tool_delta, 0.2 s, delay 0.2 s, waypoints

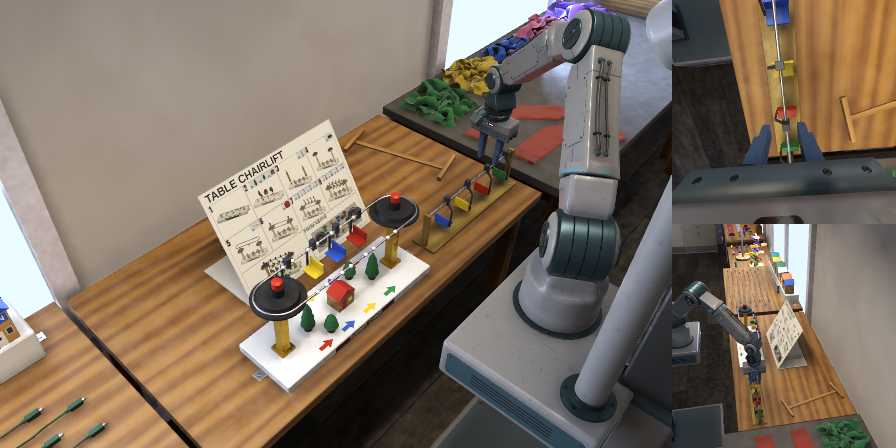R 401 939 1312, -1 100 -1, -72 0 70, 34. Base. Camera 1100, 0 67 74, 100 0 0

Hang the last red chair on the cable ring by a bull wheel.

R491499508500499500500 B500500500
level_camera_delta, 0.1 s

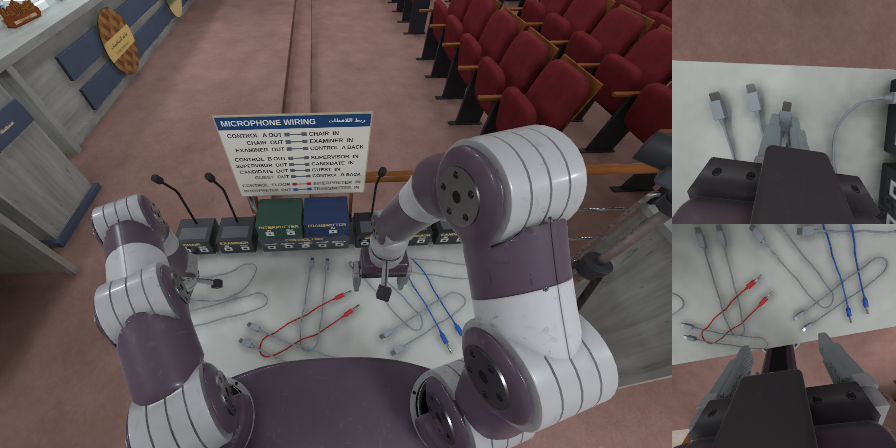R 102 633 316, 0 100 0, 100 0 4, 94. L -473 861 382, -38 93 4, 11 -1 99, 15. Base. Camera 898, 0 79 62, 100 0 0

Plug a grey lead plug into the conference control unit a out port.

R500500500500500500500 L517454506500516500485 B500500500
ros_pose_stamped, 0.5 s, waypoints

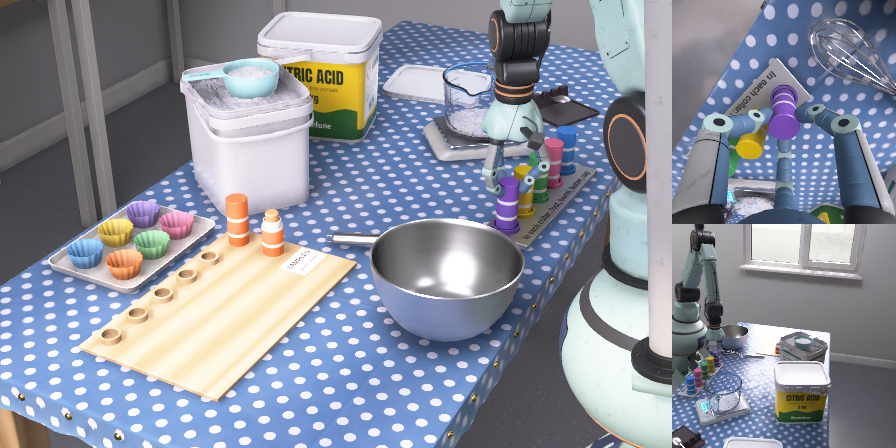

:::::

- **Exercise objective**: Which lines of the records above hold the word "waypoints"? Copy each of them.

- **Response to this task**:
tool_delta, 0.2 s, delay 0.2 s, waypoints
ros_pose_stamped, 0.5 s, waypoints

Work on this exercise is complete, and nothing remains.